UCLA professor Vickie Mays has been working with members of Congress on a bill that would require better data on the race and ethnicity of people affected by the COVID-19 pandemic. She also is conducting research on the data needed to create better models to predict the spread of COVID-19, in order to reduce the number of infections and deaths in black communities.
Mays, who holds appointments in psychology in the UCLA College and health policy and management in the UCLA Fielding School of Public Health, was among the featured speakers at a recent virtual town hall about COVID-19 and its health, economic and social impacts of the pandemic on black communities. The webinar, “COVID-19: The Battle to Save Black Lives,” was organized by the Minority Health Institute, which was founded by Dr. Richard Allen Williams, clinical professor of medicine at the David Geffen School of Medicine at UCLA.
Mays is director of the UCLA Center on Bridging Research Innovation, Training and Education for Minority Health Disparities Solutions. In an email interview for UCLA Newsroom, she discusses the overlooked ways that the pandemic is affecting black Americans, how better data could improve prevent efforts and the unique social ramifications of safer-at-home measures.
Q: What do you hope the town hall accomplished?
A: The town hall was designed to highlight, educate and provide information specific to needed solutions and broader awareness for blacks in America to reduce the mortality and morbidity of COVID-19.
While the media has reported that blacks are disproportionately infected, hospitalized and dying from COVID-19, little has been provided on resources specific to the black community.
Q: What stories and angles would you say the media is missing?
A: The portrayal of COVID-19 implies that blacks, because of their poor health status, will get the virus and die. Yet little is focused on the role of labor practices in which blacks in America work in occupations and places more likely to put them at risk to being infected. Rarely do we hear about the numbers of black Americans who work in essential jobs and thank them for being our bus drivers, the maintenance cleaners in the hospital, the workers in the meat plants and many other jobs at which they work, often with no sick days or ability to work from home.
Rarely are we hearing about the fact that blacks in the U.S. are twice as likely as whites to not have running water or indoor plumbing in order to wash their hands frequently. Nor is America cautioning store guards and policemen that they will be prosecuted if they intimidate, arrest or drag black men wearing a mask out of a store, which makes wearing a mask a risk greater than COVID-19.

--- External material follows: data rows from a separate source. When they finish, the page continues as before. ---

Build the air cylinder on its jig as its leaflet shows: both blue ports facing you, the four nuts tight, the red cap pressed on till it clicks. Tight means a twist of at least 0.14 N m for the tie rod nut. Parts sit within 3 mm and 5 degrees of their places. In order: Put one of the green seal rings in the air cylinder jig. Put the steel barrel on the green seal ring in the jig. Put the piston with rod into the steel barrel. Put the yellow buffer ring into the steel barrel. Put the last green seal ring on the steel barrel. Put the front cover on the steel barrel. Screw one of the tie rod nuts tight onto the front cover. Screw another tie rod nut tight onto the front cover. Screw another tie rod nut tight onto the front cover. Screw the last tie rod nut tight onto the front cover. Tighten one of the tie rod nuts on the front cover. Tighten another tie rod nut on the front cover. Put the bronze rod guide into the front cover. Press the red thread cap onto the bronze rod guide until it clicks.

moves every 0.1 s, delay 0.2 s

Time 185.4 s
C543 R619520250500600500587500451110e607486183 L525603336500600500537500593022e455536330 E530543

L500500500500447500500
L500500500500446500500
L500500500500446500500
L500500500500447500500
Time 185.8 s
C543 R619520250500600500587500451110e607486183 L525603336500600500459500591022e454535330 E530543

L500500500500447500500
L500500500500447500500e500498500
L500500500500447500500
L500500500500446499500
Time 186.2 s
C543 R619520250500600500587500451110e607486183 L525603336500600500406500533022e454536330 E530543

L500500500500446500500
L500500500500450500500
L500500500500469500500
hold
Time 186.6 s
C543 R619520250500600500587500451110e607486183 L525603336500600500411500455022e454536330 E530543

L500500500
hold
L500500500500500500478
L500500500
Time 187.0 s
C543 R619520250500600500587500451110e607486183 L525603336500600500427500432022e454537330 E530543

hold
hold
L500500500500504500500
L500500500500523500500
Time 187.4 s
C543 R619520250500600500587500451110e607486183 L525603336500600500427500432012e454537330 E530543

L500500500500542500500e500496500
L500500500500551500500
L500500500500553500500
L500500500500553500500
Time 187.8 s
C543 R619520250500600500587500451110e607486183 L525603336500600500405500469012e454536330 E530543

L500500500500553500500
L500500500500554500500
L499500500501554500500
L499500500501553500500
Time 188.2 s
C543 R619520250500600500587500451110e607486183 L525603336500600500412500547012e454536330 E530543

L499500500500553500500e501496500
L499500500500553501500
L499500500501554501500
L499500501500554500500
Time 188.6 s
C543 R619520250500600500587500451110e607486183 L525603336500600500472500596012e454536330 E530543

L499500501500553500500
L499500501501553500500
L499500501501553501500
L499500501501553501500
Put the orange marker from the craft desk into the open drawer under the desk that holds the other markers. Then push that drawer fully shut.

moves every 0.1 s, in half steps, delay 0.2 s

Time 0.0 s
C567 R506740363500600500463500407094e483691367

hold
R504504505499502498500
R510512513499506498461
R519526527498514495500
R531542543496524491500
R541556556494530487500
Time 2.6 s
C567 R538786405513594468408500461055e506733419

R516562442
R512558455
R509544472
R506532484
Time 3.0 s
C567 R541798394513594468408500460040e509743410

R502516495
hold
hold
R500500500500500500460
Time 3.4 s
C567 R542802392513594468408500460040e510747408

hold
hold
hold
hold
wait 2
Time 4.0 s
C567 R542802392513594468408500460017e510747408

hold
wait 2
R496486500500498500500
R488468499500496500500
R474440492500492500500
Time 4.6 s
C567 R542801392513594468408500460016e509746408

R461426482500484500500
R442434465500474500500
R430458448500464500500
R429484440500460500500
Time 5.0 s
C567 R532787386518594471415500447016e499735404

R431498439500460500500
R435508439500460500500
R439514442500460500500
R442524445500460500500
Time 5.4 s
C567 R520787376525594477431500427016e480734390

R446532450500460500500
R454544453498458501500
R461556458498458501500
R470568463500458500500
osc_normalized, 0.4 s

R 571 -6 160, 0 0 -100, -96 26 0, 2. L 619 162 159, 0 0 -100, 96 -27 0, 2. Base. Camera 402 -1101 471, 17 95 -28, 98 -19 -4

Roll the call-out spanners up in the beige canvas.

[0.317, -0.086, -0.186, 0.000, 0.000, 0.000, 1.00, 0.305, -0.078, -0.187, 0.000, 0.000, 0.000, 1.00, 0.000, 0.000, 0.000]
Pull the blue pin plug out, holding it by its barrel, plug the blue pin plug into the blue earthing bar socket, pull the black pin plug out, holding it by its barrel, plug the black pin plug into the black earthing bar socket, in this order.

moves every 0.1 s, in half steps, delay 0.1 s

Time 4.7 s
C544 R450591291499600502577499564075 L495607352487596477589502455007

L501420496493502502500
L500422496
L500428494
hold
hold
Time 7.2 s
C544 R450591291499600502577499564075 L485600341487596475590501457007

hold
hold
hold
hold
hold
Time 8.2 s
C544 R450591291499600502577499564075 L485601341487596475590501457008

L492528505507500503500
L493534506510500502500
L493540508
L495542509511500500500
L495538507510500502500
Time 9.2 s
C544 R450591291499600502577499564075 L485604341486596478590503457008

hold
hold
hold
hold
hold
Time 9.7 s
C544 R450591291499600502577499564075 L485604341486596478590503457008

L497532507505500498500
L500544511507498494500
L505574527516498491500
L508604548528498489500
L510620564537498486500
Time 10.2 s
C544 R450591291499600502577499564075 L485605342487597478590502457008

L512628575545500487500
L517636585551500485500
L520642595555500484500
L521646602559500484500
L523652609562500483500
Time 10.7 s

Q: What are the goals of the Health Equity Data Collection Bill you are working on with members of Congress?
A: It is difficult to plan, prevent and move adequate resources to where they are needed in the black community if data is not available. As much as 70 percent to 80 percent of the data collected during this pandemic lacks information on race and ethnicity in some areas, slowing the modeling of the epidemic among blacks and the needed testing, treatment and hospital preparations in the U.S.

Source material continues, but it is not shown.